One of the many reasons I keep pushing you to keep your site active and “alive” by publishing new content regularly is that it’s a signal to the search engines that … well, that your site is active and alive. The implication is it’s worth paying attention to more often, so the search index is kept appropriately up to date.
Most all activity counts – adding content, comments, new incoming links from other places, social media mentions – these are all signs of activity to Google.
But the only one you really have direct control over is adding content.
It’s a simple equation: Add value. Add content. Get noticed.
1: You’ll note that the title refers to the search engine – singular – while here I start talking about search engines – plural. Your focus should be on Google, but things like sitemaps will be used by many, many other search engines and utilities as well.
2: Ask Leo! seems to get updated within an hour of changes, and my position in the search engine rankings is almost always in flux in some way. The site is constantly changing, as are the sites that most commonly appear alongside mine in search results.
Podcast: Download (Duration: 6:41 — 3.2MB)
2 comments on “Getting Into the Search Engine”
A monopoly can exist when it is supported by the people. Why are you supporting a monopoly by deprecating other search engines? Nothing could be more destructive to a free world economy because promoting one search engine means one organization gets the power and only one search result gets to the top . When millions of people have businesses using Google’s search index its like getting lost in the biggest sea- every search query is like a net, it can only get so many results. Goggle has an agenda; its economic, political, and global. The chances of getting an honest unbiased search result from such an entity are very very small. Search results will be managed quietly and under the table where lobbyists, government, and private interests groups can determine how they are or are not favored in search results. This creates an unaccountable system that can suppress almost perfectly any information, idea, business, country, ideology, culture, religion, etc, it wants. We need other search engines to prevent that from happening, to provide alternate sources for information for our businesses and society. Please wake up to that need.
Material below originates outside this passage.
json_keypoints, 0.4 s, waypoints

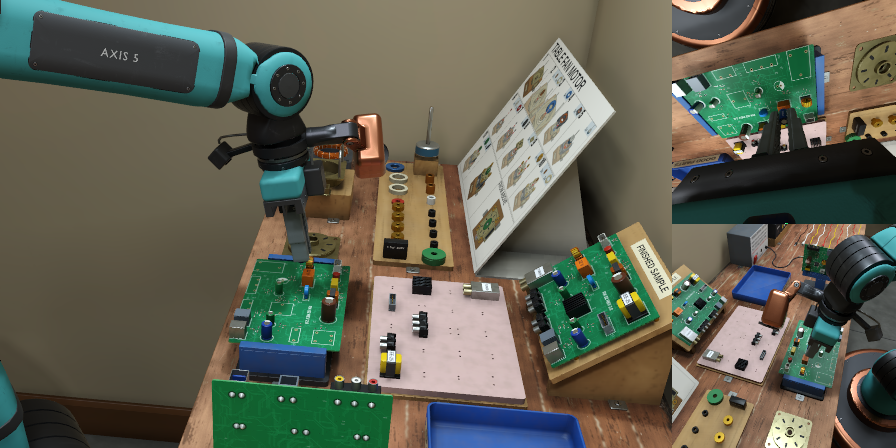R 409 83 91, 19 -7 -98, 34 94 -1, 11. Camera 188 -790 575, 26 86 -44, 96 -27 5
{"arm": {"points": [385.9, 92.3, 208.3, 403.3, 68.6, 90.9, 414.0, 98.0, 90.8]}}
If you can get more different people to USE different search engines, great. Go for it.
But that’s not this audience. Today time spent getting listed in any search engine other than Google is time wasted. I’m not saying that’s good or bad, it just is what it is. Until you are successful at getting more people to use more different search engines, the people who are looking to be found must prioritize their appearance in Google.
PS: I don’t subscribe to the conspiracy theories you outline. But that’s actually irrelevant. Again, advising a small business owner on where to spend their precious time, they need to rank in Google. That’s simply pragmatic, practical reality.